“Self is everywhere, shining forth from all beings,
vaster than the vast, subtler than the most subtle,
unreachable, yet nearer than breath, than heartbeat.”.
- Mundaka Upanishad
“If I exist I am, that is enough,
If no other in the world be aware I sit content,
And if each all be aware I sit content.”.
- Walt Whitman
Hace algunas semanas regresé de un viaje a Taiwán. Pude mezclar un viaje corto de trabajo con muchos días de descanso. Pasé la mayor parte del tiempo en su vibrante capital, Taipéi.

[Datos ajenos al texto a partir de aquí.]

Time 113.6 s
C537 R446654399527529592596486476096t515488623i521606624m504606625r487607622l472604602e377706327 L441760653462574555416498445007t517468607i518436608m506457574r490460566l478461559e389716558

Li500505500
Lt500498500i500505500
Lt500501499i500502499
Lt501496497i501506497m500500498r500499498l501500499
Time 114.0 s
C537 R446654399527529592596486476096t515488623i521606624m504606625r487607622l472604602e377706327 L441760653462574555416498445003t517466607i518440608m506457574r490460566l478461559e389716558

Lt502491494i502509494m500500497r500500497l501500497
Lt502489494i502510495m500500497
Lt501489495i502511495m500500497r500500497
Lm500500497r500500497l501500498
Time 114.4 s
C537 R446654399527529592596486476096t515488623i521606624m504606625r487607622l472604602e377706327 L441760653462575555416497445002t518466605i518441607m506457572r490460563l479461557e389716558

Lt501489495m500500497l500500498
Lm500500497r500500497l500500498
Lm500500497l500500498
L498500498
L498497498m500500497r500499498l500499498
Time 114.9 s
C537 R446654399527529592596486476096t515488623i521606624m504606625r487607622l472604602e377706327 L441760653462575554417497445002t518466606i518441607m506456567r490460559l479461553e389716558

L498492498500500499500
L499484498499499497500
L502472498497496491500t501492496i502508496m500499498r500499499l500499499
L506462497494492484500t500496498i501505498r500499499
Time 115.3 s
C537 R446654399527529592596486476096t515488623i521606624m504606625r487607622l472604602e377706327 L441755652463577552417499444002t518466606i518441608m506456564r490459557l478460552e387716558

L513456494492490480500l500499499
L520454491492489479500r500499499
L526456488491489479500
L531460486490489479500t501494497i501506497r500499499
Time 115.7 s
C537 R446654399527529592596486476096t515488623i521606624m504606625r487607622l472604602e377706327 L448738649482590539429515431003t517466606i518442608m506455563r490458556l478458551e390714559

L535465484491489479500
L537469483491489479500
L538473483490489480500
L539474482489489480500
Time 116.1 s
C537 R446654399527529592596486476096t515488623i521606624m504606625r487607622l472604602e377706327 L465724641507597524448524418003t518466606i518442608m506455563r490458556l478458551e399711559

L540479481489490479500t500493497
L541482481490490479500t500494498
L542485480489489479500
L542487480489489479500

El estímulo sensorial del ambiente fue tanto que no escuché música ni leí un libro de los llevé al viaje o fui comprando cuando pasaba por las hermosas y cuidadosamente curadas librerías.
A lo largo de mi vida he tenido distintos choques culturales. Quizás el primero, y el más fuerte, fue cuando me mudé de un pueblo a una ciudad. No sé si fue por la ciudad misma, la época (2005-2006) o mi edad (12 o 13 años). Todo fue tan diferente a pesar de ser tan similar. No era otro idioma, ni otro país, ni otra cultura, pero sí otra realidad… otros micro universos en el barrio, en la escuela, hasta en los carros que pasaban en frente del apartamento donde viví inicialmente.
Desde ahí han sido otros choques. Vivir en Grecia, Estados Unidos y Alemania. Visitar como viajera otros lugares del mundo. Cada uno con sus particularidades, tan distantes o similares a las mías.
Aunque en Grecia el primer choque fue el alfabeto griego, en Estados unidos (precisamente en el midwest) la forma de vida y en Alemania la mentalidad, en Taiwán el choque fue generalizado. No solo el alfabeto, la distancia de mis hogares (Colombia y Alemania), el momento que atravieso, sino todo. También fue una pausa a mi vida. Fue como si dejara de existir por un tiempo en este plano de existencia y pudiera vivir solo como espectadora, como si por primera vez pasara de testigo directo a testigo presencial.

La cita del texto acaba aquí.